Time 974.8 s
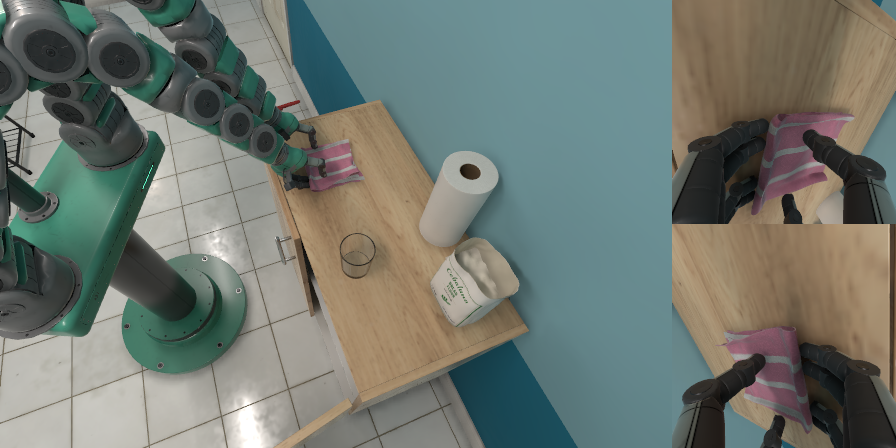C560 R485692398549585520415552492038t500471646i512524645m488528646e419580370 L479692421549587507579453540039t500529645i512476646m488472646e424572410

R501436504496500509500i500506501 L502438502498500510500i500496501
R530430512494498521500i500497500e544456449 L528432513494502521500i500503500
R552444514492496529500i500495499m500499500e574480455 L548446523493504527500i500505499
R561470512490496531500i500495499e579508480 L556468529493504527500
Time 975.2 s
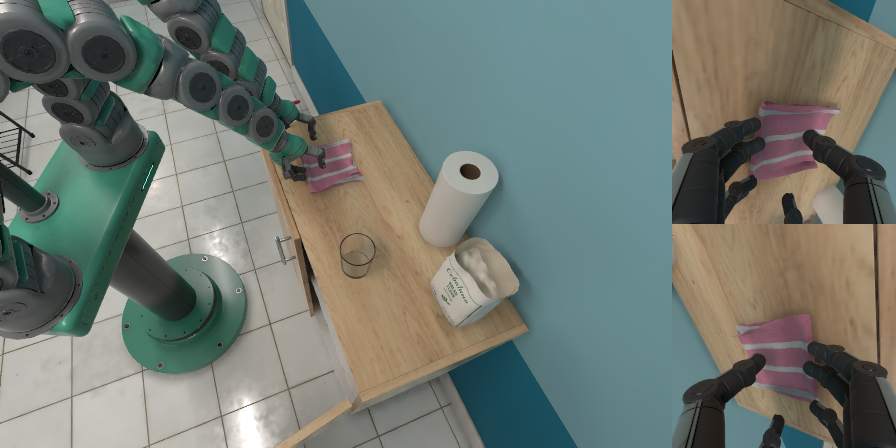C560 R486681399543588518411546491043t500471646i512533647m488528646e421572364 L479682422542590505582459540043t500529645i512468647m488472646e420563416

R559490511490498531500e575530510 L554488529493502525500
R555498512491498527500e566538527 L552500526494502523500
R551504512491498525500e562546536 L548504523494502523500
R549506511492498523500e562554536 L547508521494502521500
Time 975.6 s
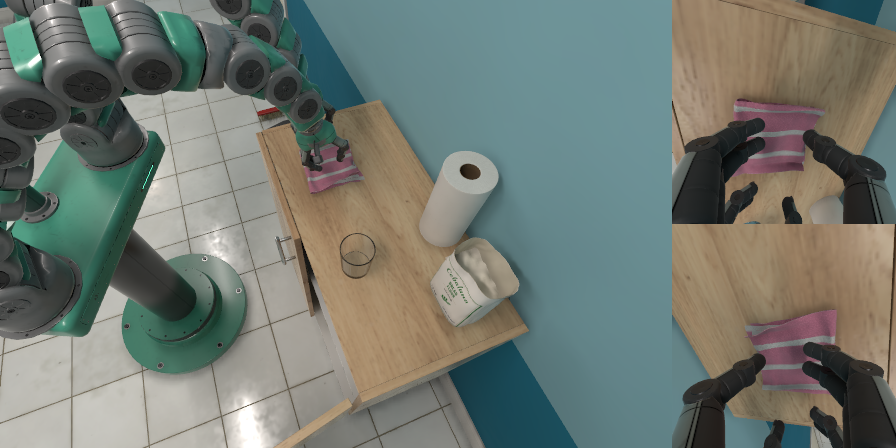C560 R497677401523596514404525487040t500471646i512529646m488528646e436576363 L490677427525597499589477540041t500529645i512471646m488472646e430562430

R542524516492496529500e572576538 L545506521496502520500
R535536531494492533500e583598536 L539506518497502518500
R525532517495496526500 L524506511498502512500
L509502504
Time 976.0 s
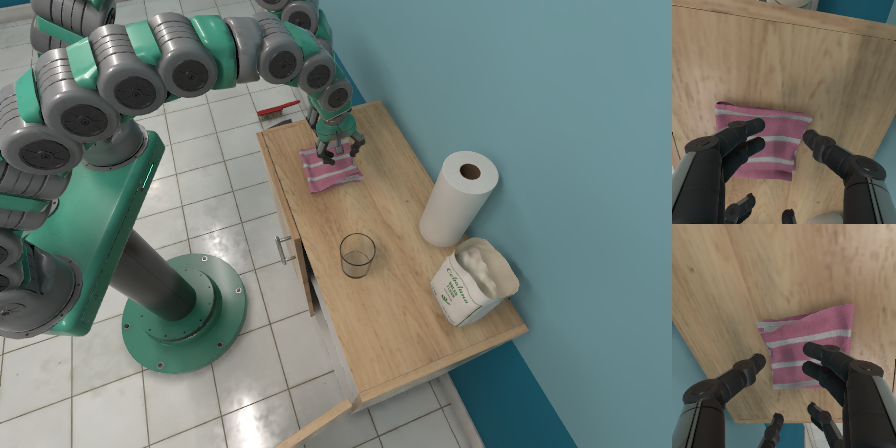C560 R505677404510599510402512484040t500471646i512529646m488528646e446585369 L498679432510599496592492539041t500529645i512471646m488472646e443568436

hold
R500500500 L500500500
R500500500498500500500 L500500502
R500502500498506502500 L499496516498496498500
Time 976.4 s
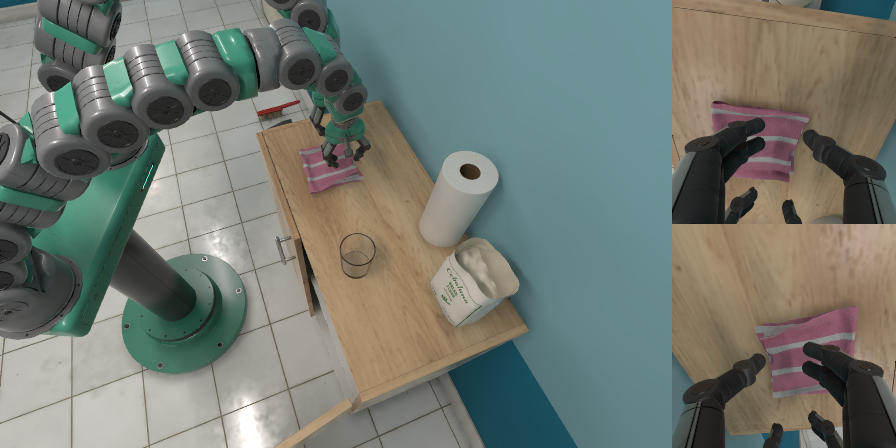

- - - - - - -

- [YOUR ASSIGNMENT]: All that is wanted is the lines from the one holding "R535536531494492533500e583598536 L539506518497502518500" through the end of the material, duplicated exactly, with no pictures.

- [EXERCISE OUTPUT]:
R535536531494492533500e583598536 L539506518497502518500
R525532517495496526500 L524506511498502512500
L509502504
Time 976.0 s
C560 R505677404510599510402512484040t500471646i512529646m488528646e446585369 L498679432510599496592492539041t500529645i512471646m488472646e443568436

hold
R500500500 L500500500
R500500500498500500500 L500500502
R500502500498506502500 L499496516498496498500
Time 976.4 s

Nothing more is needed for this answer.